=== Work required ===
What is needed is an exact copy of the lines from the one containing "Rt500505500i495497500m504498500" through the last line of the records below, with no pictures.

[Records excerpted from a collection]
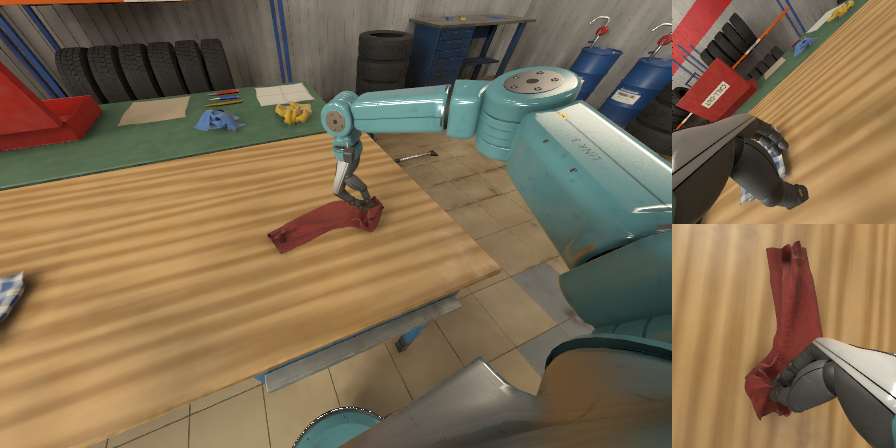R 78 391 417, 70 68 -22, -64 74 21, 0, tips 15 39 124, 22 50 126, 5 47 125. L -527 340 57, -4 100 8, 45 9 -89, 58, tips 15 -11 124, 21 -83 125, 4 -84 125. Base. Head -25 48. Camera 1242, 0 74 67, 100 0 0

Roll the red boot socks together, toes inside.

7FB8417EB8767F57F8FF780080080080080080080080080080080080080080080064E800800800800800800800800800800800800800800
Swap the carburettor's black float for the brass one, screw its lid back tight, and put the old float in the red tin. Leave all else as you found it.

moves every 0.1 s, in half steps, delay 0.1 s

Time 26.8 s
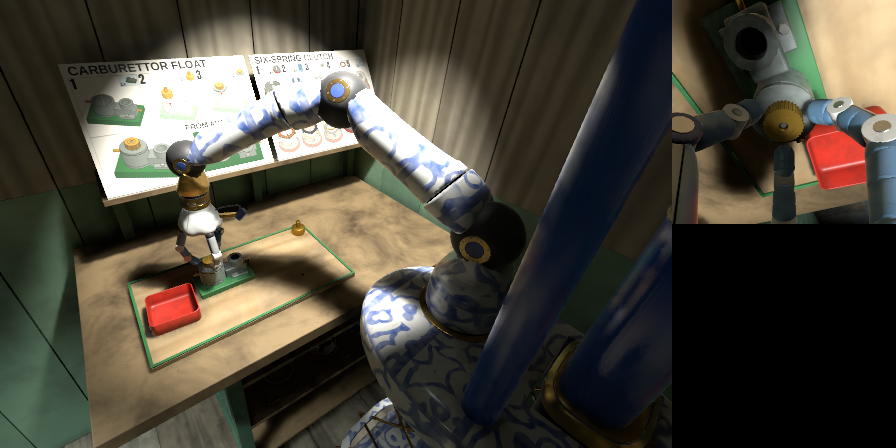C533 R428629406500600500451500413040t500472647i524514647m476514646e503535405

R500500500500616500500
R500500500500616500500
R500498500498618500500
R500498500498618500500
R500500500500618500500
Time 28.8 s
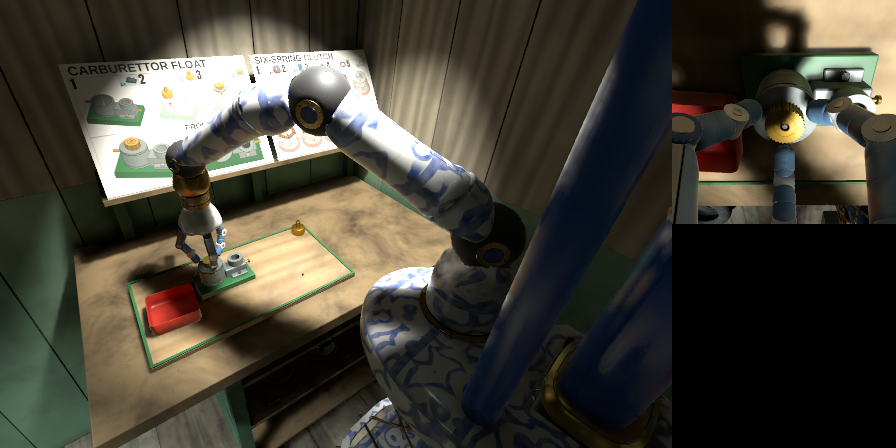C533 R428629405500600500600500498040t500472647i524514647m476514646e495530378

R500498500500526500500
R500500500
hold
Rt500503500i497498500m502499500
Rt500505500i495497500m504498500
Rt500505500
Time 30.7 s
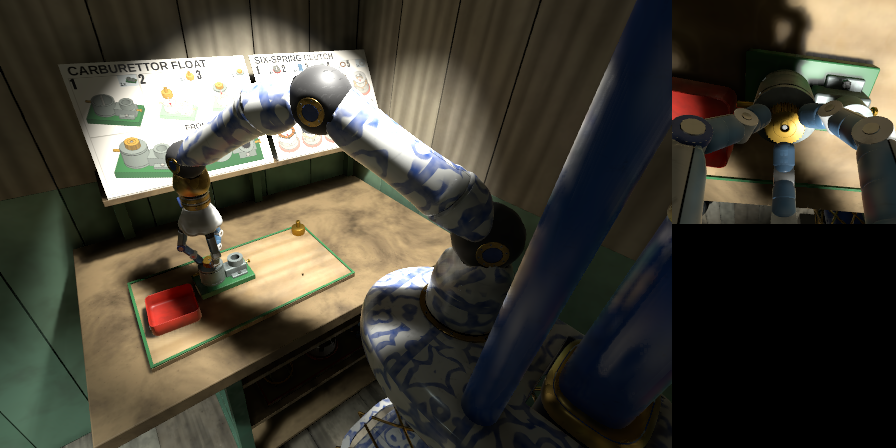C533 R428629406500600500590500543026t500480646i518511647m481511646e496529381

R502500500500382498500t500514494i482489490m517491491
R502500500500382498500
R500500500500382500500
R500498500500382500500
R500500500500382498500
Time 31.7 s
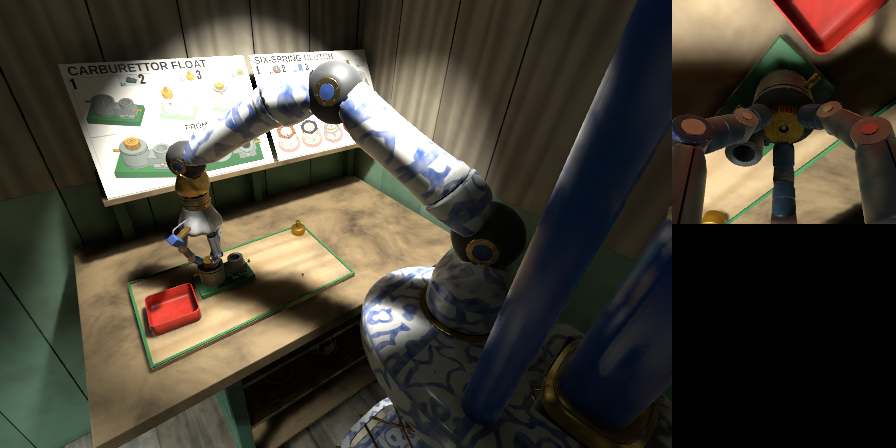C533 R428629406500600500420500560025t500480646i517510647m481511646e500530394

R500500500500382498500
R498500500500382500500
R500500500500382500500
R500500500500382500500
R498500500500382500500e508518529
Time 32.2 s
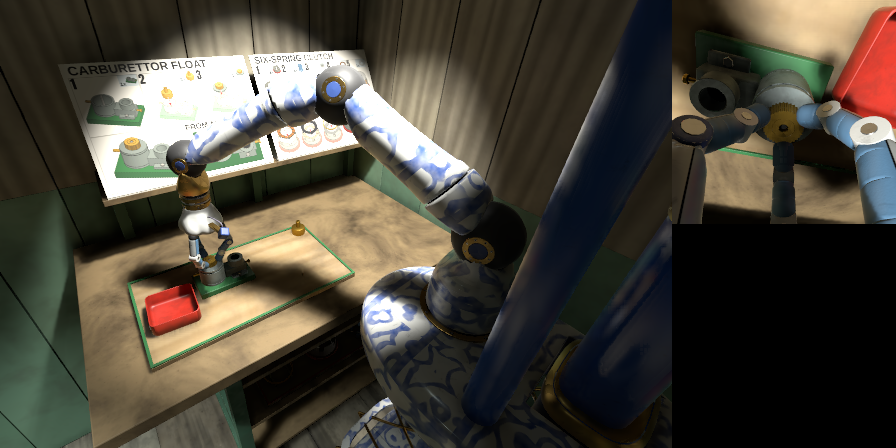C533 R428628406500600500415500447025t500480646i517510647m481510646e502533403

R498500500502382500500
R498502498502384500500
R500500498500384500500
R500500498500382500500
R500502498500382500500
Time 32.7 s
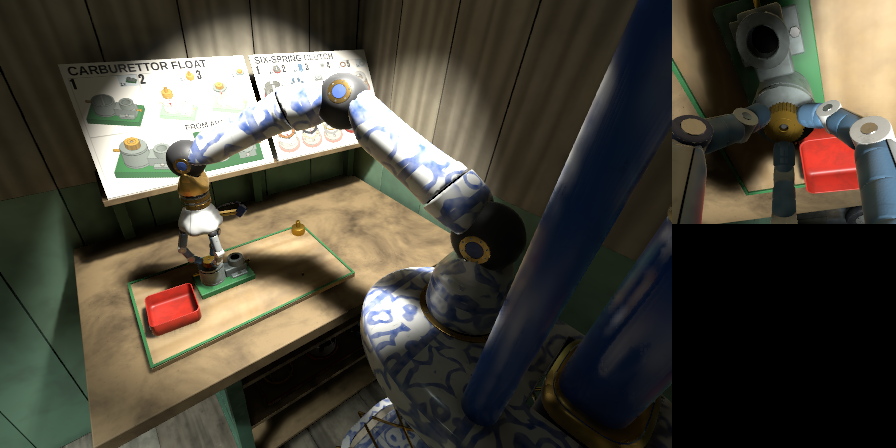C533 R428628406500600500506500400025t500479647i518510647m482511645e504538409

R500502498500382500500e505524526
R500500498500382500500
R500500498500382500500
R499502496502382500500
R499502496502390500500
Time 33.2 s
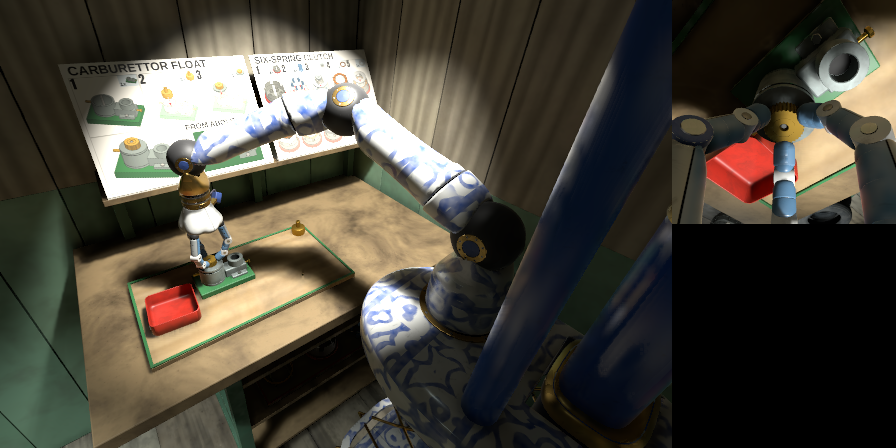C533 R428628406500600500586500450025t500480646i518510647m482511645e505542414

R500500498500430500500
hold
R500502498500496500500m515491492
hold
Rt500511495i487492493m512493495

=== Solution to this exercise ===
Rt500505500i495497500m504498500
Rt500505500
Time 30.7 s
C533 R428629406500600500590500543026t500480646i518511647m481511646e496529381

R502500500500382498500t500514494i482489490m517491491
R502500500500382498500
R500500500500382500500
R500498500500382500500
R500500500500382498500
Time 31.7 s
C533 R428629406500600500420500560025t500480646i517510647m481511646e500530394

R500500500500382498500
R498500500500382500500
R500500500500382500500
R500500500500382500500
R498500500500382500500e508518529
Time 32.2 s
C533 R428628406500600500415500447025t500480646i517510647m481510646e502533403

R498500500502382500500
R498502498502384500500
R500500498500384500500
R500500498500382500500
R500502498500382500500
Time 32.7 s
C533 R428628406500600500506500400025t500479647i518510647m482511645e504538409

R500502498500382500500e505524526
R500500498500382500500
R500500498500382500500
R499502496502382500500
R499502496502390500500
Time 33.2 s
C533 R428628406500600500586500450025t500480646i518510647m482511645e505542414

R500500498500430500500
hold
R500502498500496500500m515491492
hold
Rt500511495i487492493m512493495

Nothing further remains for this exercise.